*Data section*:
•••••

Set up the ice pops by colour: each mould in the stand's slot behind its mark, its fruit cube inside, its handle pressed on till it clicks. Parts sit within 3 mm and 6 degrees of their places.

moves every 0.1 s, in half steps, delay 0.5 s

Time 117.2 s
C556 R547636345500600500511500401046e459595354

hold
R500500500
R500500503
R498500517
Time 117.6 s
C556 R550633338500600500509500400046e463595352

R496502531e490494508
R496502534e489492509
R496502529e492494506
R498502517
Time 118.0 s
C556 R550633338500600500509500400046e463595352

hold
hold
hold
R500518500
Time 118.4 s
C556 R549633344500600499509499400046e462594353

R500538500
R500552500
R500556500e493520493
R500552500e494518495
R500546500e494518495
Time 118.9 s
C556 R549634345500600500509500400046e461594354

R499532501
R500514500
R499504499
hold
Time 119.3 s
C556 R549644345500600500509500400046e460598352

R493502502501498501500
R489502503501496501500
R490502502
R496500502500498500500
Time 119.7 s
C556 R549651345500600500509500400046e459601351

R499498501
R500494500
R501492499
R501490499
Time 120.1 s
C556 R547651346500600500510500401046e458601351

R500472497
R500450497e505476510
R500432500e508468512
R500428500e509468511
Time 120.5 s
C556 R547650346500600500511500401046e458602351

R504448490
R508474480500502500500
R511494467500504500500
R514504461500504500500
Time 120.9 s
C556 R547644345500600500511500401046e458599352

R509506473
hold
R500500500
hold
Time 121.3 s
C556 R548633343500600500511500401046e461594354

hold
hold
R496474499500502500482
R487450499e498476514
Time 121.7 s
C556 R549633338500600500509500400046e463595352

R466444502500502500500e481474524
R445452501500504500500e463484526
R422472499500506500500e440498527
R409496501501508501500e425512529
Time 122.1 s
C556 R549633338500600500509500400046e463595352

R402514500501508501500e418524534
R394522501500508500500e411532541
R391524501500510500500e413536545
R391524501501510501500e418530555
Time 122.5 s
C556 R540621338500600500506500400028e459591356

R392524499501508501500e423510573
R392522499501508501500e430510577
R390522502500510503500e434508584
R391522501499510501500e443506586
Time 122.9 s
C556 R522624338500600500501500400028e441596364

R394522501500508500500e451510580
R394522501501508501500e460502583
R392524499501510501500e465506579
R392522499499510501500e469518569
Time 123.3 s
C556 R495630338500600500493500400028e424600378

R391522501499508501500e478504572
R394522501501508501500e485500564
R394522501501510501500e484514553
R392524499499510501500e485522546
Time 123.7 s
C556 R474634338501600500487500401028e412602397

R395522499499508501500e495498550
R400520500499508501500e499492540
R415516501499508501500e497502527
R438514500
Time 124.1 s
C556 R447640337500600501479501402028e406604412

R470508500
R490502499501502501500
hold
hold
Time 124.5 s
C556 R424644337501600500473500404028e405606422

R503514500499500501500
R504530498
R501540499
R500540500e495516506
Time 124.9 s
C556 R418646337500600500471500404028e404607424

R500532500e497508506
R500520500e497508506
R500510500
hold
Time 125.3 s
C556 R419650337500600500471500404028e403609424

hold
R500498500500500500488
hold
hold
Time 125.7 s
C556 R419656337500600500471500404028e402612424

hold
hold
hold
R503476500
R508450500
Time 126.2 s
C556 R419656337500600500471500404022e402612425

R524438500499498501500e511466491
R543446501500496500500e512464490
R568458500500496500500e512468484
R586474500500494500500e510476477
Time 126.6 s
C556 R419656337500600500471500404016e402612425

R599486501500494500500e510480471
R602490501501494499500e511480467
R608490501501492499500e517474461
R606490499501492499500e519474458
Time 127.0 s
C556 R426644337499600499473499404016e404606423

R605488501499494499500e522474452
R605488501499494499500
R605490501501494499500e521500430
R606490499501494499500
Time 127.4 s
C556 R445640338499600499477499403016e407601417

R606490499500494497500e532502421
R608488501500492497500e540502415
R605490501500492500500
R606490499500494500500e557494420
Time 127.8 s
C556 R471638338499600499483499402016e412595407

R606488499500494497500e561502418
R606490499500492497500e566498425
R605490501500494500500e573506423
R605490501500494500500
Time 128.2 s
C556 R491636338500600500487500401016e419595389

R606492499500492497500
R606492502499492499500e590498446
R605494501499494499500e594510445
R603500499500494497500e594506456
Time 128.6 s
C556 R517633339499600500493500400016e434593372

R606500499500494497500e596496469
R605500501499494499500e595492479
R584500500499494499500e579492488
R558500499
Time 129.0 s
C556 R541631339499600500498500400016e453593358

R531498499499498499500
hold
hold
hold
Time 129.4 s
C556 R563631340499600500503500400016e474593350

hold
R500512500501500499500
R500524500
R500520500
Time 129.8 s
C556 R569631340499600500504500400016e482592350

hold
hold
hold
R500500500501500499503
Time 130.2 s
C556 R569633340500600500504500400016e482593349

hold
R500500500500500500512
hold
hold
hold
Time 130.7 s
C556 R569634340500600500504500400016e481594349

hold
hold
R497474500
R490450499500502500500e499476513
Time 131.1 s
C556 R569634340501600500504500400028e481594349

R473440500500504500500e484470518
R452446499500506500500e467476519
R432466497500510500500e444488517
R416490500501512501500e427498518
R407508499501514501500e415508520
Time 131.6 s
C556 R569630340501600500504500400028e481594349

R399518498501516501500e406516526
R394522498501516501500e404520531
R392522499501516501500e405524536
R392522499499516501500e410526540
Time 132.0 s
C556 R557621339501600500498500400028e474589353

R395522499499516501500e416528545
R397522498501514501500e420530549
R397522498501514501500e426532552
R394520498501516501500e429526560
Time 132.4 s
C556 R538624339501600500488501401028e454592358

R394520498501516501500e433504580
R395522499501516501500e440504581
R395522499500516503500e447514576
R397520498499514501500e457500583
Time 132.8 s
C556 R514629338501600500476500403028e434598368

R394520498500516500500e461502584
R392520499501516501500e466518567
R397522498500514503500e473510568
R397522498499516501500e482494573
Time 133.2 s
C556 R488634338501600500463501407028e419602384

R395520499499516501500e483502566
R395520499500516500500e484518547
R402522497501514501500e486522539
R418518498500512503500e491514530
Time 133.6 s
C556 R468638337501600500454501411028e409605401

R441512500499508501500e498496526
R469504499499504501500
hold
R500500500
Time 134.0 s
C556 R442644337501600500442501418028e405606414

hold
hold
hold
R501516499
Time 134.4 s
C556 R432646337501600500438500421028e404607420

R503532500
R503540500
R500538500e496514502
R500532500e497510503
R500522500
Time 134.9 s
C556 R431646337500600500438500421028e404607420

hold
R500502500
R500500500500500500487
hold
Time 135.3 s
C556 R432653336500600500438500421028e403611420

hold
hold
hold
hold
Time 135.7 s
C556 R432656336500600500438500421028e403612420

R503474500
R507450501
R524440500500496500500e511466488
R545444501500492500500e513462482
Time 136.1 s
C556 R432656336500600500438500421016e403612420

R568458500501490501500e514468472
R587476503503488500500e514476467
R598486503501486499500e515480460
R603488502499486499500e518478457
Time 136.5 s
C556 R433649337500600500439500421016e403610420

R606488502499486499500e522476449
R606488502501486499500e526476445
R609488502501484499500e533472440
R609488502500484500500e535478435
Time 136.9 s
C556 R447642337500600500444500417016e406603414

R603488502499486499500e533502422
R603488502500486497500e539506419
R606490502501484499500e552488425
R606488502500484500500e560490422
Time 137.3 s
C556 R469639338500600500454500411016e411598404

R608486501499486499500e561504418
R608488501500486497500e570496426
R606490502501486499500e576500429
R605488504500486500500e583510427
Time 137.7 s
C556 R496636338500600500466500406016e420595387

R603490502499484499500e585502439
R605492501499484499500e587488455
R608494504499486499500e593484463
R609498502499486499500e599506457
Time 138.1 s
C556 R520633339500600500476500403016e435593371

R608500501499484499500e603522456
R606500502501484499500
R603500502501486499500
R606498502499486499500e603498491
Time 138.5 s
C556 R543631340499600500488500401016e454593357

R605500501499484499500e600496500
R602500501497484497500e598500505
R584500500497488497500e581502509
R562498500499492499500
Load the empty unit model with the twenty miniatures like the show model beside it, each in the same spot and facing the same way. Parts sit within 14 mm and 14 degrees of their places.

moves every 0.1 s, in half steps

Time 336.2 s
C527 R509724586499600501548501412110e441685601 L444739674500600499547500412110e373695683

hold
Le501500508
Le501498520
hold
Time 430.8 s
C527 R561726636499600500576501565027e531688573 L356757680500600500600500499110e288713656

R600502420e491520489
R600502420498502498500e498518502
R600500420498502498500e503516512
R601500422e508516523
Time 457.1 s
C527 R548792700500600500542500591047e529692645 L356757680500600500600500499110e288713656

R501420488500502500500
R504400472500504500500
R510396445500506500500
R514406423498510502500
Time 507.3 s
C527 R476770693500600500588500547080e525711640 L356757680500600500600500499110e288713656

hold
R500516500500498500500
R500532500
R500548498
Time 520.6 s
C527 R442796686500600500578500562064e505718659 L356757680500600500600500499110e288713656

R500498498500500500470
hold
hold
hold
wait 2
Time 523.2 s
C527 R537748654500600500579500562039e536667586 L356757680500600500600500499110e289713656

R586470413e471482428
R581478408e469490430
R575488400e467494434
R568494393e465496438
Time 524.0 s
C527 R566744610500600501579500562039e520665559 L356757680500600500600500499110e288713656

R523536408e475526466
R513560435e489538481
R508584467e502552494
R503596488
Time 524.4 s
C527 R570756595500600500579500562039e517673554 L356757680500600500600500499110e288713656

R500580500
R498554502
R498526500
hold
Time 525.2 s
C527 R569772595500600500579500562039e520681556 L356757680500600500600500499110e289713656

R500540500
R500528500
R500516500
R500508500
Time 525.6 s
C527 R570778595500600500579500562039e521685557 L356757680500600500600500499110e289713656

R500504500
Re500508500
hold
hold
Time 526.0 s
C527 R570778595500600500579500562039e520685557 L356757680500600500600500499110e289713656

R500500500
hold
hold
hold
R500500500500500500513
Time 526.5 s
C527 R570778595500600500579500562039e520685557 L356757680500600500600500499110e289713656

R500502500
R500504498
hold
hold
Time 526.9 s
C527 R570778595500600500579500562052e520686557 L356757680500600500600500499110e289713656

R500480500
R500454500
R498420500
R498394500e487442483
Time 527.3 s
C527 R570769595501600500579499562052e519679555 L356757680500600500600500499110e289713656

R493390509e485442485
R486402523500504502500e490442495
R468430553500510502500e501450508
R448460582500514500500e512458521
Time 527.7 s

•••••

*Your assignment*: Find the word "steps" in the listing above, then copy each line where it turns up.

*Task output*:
moves every 0.1 s, in half steps, delay 0.5 s
moves every 0.1 s, in half steps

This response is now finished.